Dr Kelly never felt able to speak fully in his own defence. His close family, as is their right, have always preferred to stay silent about his feelings and about what pressures may have been placed upon him in his final days.
His violent death therefore deprives us of essential information about one of the most important political and military controversies of our age.
This would be troubling under any circumstances. But it is made far more perplexing by the cloud of doubt which surrounds the event itself. No proper inquest was ever held, itself an extraordinary circumstance.
And in the absence of a proper, open examination of his death under English law, that cloud of doubt grows and grows.
It may well be that all was exactly as we have been told, and that his death was a simple suicide.

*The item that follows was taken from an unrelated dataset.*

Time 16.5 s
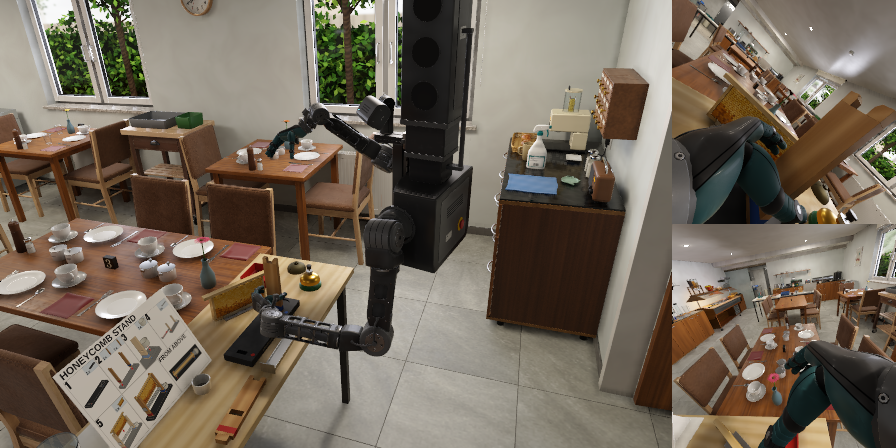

Indeed, many of the circumstances make that a reasonable conclusion.
But with each independent account of the discovery of the scientist’s body, new questions are raised. The apparent absence of blood at the scene has always been a concern, since Lord Hutton’s report concluded that he had died from loss of blood.
Now, thanks to the recollections of Detective Constable Graham Coe, it is an even greater concern.
DC Coe is an experienced police officer who has been present at the aftermath of many deaths. The fact that he confirms the view of previous witnesses – that very little blood was visible at the scene – is a significant new development and strengthens the case for an inquest to be held.
The new Government should listen to that case, and so end the damaging uncertainty about how and why Dr Kelly came to die.